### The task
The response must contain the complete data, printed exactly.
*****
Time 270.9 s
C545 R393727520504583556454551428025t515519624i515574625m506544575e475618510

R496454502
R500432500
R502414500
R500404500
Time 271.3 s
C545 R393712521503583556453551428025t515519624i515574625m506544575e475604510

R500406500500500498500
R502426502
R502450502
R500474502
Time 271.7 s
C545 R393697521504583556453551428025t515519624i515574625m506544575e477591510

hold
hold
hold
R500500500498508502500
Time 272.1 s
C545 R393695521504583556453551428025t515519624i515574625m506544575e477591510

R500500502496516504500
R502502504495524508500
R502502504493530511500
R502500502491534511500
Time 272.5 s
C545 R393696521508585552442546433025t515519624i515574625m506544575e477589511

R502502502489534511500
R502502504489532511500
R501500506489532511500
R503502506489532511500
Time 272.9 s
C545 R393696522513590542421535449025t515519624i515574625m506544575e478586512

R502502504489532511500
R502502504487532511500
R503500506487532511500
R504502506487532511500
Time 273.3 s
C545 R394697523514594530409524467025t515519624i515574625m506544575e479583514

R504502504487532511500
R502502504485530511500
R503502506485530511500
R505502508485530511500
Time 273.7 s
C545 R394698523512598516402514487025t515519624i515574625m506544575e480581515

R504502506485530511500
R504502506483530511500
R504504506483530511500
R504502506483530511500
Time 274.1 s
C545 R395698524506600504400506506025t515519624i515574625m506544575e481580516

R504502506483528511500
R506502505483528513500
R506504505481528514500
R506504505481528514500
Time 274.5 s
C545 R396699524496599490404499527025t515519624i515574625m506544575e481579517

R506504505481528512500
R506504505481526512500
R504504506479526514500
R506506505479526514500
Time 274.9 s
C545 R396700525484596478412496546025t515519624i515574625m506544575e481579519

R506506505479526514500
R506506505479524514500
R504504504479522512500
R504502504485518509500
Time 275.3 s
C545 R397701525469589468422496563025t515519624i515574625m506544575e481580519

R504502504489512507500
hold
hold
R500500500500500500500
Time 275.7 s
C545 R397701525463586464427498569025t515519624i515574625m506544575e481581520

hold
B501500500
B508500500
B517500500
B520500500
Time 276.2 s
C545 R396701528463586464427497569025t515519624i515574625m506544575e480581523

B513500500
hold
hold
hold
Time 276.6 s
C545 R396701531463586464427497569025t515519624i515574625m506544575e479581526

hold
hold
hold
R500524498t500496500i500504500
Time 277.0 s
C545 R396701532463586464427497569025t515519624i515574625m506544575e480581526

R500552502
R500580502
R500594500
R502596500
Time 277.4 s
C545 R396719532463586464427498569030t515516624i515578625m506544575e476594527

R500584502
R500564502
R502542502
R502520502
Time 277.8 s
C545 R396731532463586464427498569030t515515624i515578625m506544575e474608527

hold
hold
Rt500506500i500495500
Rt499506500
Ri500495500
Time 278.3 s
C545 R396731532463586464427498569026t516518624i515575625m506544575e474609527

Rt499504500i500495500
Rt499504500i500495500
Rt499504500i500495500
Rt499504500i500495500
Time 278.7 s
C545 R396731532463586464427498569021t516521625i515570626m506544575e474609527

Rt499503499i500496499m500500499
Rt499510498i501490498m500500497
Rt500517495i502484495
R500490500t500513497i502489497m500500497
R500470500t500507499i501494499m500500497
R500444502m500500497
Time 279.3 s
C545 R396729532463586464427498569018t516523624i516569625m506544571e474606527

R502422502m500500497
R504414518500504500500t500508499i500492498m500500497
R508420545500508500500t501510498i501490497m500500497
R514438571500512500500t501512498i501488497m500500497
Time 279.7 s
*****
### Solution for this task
Time 270.9 s
C545 R393727520504583556454551428025t515519624i515574625m506544575e475618510

R496454502
R500432500
R502414500
R500404500
Time 271.3 s
C545 R393712521503583556453551428025t515519624i515574625m506544575e475604510

R500406500500500498500
R502426502
R502450502
R500474502
Time 271.7 s
C545 R393697521504583556453551428025t515519624i515574625m506544575e477591510

hold
hold
hold
R500500500498508502500
Time 272.1 s
C545 R393695521504583556453551428025t515519624i515574625m506544575e477591510

R500500502496516504500
R502502504495524508500
R502502504493530511500
R502500502491534511500
Time 272.5 s
C545 R393696521508585552442546433025t515519624i515574625m506544575e477589511

R502502502489534511500
R502502504489532511500
R501500506489532511500
R503502506489532511500
Time 272.9 s
C545 R393696522513590542421535449025t515519624i515574625m506544575e478586512

R502502504489532511500
R502502504487532511500
R503500506487532511500
R504502506487532511500
Time 273.3 s
C545 R394697523514594530409524467025t515519624i515574625m506544575e479583514

R504502504487532511500
R502502504485530511500
R503502506485530511500
R505502508485530511500
Time 273.7 s
C545 R394698523512598516402514487025t515519624i515574625m506544575e480581515

R504502506485530511500
R504502506483530511500
R504504506483530511500
R504502506483530511500
Time 274.1 s
C545 R395698524506600504400506506025t515519624i515574625m506544575e481580516

R504502506483528511500
R506502505483528513500
R506504505481528514500
R506504505481528514500
Time 274.5 s
C545 R396699524496599490404499527025t515519624i515574625m506544575e481579517

R506504505481528512500
R506504505481526512500
R504504506479526514500
R506506505479526514500
Time 274.9 s
C545 R396700525484596478412496546025t515519624i515574625m506544575e481579519

R506506505479526514500
R506506505479524514500
R504504504479522512500
R504502504485518509500
Time 275.3 s
C545 R397701525469589468422496563025t515519624i515574625m506544575e481580519

R504502504489512507500
hold
hold
R500500500500500500500
Time 275.7 s
C545 R397701525463586464427498569025t515519624i515574625m506544575e481581520

hold
B501500500
B508500500
B517500500
B520500500
Time 276.2 s
C545 R396701528463586464427497569025t515519624i515574625m506544575e480581523

B513500500
hold
hold
hold
Time 276.6 s
C545 R396701531463586464427497569025t515519624i515574625m506544575e479581526

hold
hold
hold
R500524498t500496500i500504500
Time 277.0 s
C545 R396701532463586464427497569025t515519624i515574625m506544575e480581526

R500552502
R500580502
R500594500
R502596500
Time 277.4 s
C545 R396719532463586464427498569030t515516624i515578625m506544575e476594527

R500584502
R500564502
R502542502
R502520502
Time 277.8 s
C545 R396731532463586464427498569030t515515624i515578625m506544575e474608527

hold
hold
Rt500506500i500495500
Rt499506500
Ri500495500
Time 278.3 s
C545 R396731532463586464427498569026t516518624i515575625m506544575e474609527

Rt499504500i500495500
Rt499504500i500495500
Rt499504500i500495500
Rt499504500i500495500
Time 278.7 s
C545 R396731532463586464427498569021t516521625i515570626m506544575e474609527

Rt499503499i500496499m500500499
Rt499510498i501490498m500500497
Rt500517495i502484495
R500490500t500513497i502489497m500500497
R500470500t500507499i501494499m500500497
R500444502m500500497
Time 279.3 s
C545 R396729532463586464427498569018t516523624i516569625m506544571e474606527

R502422502m500500497
R504414518500504500500t500508499i500492498m500500497
R508420545500508500500t501510498i501490497m500500497
R514438571500512500500t501512498i501488497m500500497
Time 279.7 s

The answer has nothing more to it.